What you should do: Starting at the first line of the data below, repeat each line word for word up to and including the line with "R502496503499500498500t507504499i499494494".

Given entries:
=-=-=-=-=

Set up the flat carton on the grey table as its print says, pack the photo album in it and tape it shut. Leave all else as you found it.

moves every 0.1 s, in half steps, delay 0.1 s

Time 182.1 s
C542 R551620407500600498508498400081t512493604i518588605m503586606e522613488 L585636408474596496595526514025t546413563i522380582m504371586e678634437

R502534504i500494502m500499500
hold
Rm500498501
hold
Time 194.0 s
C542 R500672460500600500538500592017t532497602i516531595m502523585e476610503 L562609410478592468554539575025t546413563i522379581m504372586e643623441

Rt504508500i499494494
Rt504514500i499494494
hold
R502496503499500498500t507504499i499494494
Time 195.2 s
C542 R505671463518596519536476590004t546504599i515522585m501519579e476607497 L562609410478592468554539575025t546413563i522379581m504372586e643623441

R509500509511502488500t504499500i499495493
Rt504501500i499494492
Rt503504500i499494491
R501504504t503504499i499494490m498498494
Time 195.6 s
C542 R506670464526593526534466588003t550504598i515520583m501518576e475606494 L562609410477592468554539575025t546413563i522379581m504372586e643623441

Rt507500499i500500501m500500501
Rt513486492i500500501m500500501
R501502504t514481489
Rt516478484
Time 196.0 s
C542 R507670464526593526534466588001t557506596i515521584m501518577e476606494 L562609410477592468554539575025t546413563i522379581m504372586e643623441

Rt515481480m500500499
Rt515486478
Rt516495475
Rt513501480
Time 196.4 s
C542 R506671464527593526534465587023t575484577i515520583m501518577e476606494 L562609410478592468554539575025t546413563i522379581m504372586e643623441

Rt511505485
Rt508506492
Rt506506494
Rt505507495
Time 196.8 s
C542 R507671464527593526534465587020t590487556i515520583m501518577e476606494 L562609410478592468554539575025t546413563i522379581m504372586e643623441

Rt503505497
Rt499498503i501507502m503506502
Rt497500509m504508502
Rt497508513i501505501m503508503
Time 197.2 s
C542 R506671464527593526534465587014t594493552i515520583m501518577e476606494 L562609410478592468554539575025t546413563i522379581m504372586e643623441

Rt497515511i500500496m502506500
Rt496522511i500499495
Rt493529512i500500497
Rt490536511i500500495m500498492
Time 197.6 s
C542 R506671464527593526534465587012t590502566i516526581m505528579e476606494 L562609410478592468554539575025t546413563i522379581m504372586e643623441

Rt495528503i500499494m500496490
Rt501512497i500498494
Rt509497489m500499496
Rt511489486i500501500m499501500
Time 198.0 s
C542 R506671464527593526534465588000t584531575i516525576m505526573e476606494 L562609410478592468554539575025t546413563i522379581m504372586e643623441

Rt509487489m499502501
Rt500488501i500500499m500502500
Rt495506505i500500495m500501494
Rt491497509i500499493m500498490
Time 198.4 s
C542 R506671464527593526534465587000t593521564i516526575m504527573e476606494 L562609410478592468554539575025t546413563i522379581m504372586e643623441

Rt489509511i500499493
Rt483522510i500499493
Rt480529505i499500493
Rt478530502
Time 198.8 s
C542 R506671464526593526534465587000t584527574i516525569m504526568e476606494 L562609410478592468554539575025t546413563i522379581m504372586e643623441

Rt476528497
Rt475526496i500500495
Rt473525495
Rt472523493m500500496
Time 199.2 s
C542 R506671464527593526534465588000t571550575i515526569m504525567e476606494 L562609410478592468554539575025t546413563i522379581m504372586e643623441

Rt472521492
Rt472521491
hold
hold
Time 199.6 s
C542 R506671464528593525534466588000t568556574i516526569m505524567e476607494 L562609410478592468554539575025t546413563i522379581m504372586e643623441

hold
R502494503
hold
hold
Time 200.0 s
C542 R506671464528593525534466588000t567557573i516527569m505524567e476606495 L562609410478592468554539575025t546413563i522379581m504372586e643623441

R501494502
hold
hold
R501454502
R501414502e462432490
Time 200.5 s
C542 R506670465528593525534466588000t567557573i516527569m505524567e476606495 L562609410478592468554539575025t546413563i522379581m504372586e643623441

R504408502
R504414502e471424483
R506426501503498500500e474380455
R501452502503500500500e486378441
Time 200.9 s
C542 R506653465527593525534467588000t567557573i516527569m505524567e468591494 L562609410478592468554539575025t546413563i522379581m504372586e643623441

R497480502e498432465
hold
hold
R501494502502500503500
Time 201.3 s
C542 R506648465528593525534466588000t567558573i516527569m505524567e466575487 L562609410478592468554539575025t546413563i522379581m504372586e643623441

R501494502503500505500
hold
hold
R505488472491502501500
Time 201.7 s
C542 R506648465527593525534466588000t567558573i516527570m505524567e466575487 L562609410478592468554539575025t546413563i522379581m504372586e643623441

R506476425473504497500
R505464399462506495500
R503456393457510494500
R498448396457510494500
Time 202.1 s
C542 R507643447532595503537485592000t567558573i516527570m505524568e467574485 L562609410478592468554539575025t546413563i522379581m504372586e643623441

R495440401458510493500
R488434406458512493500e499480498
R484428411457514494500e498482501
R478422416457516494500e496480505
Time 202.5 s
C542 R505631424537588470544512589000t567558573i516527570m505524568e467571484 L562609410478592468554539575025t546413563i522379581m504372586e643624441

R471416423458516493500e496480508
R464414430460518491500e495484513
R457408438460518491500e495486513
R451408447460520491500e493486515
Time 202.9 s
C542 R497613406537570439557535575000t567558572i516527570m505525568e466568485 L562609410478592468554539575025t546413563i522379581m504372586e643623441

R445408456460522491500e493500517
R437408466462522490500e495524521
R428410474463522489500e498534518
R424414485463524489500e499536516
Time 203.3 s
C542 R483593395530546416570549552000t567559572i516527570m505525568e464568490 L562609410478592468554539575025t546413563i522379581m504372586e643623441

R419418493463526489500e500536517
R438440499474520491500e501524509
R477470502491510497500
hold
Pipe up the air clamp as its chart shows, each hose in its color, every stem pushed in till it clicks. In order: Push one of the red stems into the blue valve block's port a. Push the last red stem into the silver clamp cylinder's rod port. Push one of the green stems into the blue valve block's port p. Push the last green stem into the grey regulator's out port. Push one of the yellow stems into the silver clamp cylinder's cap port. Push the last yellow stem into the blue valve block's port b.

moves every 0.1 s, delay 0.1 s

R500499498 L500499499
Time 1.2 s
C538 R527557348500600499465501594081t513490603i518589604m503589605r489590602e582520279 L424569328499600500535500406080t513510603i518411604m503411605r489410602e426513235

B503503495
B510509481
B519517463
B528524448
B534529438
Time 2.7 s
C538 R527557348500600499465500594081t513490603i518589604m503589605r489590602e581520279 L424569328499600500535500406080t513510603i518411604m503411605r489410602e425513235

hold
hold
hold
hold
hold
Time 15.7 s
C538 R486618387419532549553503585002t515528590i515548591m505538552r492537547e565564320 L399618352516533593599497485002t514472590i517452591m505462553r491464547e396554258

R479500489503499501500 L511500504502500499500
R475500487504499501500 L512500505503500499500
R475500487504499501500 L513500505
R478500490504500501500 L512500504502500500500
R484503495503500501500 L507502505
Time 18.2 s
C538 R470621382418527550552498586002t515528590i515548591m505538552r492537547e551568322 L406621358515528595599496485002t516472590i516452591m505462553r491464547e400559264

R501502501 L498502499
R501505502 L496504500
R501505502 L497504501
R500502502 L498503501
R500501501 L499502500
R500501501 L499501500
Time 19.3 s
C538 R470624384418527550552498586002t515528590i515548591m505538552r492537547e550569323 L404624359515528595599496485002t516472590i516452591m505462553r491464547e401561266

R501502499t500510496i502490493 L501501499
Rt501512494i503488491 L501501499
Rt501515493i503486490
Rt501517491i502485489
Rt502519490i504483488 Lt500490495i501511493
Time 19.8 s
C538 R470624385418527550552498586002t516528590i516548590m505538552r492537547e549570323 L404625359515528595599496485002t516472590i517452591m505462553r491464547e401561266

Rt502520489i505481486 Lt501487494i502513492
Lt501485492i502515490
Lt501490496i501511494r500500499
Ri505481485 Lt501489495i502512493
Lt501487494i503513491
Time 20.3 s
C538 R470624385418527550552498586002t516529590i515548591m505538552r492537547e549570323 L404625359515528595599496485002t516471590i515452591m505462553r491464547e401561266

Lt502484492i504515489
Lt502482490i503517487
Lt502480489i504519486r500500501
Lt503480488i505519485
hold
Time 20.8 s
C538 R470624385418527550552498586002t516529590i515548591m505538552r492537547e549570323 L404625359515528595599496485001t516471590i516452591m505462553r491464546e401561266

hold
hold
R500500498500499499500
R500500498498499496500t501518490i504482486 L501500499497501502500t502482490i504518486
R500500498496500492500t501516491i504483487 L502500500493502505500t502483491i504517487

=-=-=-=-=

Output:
Set up the flat carton on the grey table as its print says, pack the photo album in it and tape it shut. Leave all else as you found it.

moves every 0.1 s, in half steps, delay 0.1 s

Time 182.1 s
C542 R551620407500600498508498400081t512493604i518588605m503586606e522613488 L585636408474596496595526514025t546413563i522380582m504371586e678634437

R502534504i500494502m500499500
hold
Rm500498501
hold
Time 194.0 s
C542 R500672460500600500538500592017t532497602i516531595m502523585e476610503 L562609410478592468554539575025t546413563i522379581m504372586e643623441

Rt504508500i499494494
Rt504514500i499494494
hold
R502496503499500498500t507504499i499494494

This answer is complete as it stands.